HIPAA stands for the Health Insurance Portability and Accountability Act. This is a law that covers the rights of individuals belonging to any group health insurance plan and mandates that if someone belongs to a group-based individual health insurance plan, then that person is allowed to purchase individual medical insurance plans, even after their membership in the group ends.
As a group plan may come from an employer or an association that you are a member of, it is important to know what you can and cannot do concerning the coverage. This particular right is important as it insures that you will continue to have the individual medical insurance that you and your family need. You are not required to continue your existing individual health insurance plans if you choose not to. Nevertheless, the law mandates that you can if you should choose to do so.
These laws also cover the privacy of your health information. This is very important as your health information and health care records are private and sensitive. This information should only be available to qualified health care professionals that you allow to have access, or anyone else you give permission to in writing.

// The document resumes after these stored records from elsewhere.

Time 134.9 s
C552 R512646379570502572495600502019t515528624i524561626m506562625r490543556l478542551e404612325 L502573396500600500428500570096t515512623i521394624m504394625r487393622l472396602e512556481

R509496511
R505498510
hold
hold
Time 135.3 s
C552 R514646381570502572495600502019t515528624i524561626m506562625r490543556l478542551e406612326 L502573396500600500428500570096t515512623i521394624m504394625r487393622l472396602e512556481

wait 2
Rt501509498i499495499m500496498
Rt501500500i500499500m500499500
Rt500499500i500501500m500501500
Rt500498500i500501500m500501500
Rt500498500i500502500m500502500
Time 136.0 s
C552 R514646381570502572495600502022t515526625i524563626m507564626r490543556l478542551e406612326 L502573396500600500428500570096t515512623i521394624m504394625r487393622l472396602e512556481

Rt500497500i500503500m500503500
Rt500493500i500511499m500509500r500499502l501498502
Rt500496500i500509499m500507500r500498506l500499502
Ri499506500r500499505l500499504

The HIPAA law also deals with the subject of pre-existing conditions. Without this protection, some people would be afraid to leave their jobs if they have an illness. This law protects those individuals allowing them to continue their medical treatments even after changing their individual health insurance plans. These are just some of the rights under the HIPAA law regarding group and individual insurance plans so make sure you explore them all before making any decisions.
Group VS Individual Medical Insurance Plans
Filed under: Group Insurance, Medical Insurance
There are many types of medical health insurance on the market today. This results from a number of factors. There is greater competition in a free market economy; this means that some companies will be able to offer services at lower costs saving you money. There may be others that offer premiums or “improved services,” but at a higher cost overall; the insured winds up paying for the privilege of this extra or improved coverage.

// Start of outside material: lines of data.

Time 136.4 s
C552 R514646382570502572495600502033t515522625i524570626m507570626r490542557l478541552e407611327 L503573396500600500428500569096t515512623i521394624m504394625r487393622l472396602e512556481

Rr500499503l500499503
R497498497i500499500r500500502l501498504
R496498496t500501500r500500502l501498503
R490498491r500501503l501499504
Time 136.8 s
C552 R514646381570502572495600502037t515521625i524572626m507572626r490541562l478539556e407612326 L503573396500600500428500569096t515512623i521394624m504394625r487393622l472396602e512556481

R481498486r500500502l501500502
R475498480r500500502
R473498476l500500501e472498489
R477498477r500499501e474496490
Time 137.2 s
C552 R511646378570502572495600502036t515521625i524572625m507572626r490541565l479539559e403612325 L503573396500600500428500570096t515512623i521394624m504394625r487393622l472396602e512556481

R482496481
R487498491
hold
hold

Individual medical insurance is one of the most important expenses a person can have and almost no one can afford the cost of medical care on their own. This alone is reason enough to want this type of insurance. Just like any other insurance policy, the cost or risk of expense is spread over a greater number of individual medical insurance premiums, which is the monthly payment that you agree to in the medical health insurance contract.

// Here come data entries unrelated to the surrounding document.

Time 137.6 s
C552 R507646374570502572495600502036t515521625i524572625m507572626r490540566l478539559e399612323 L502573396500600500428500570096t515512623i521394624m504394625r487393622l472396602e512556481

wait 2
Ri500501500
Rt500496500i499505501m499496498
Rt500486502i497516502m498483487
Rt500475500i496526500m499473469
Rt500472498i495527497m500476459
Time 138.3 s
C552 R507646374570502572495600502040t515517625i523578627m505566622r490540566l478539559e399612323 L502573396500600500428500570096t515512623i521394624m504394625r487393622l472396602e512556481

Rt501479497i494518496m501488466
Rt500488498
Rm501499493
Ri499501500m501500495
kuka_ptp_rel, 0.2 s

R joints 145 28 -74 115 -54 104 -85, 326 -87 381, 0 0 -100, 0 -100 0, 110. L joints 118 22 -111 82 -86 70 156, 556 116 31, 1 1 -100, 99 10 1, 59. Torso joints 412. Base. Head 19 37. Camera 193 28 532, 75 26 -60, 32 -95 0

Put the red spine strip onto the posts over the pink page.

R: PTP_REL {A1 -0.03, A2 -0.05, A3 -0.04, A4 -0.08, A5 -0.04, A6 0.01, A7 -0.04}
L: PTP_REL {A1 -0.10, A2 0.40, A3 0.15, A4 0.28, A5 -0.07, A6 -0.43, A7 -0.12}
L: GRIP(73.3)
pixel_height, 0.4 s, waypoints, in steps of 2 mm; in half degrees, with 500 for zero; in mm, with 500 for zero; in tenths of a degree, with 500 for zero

The two major types of medical health insurance are the group health insurance plans and individual health insurance plans. The group health insurance plan is one in which a large number of individuals belong to an association, a labor union or work for the same employer. This group of people purchases insurance “together,” which ultimately allows for an overall lower cost to all involved. This is the same concept as “buying in bulk” from your grocery store.
There are limitations, of course and the group from which the plan is purchased can explain them in full. While these plans sometimes are considered group plans, they are still individual medical insurance plans. The benefit of purchasing them this way is the overall purchasing power of the group at a discount. You should be familiar with these types when you shop for any type of individual medical insurance plan.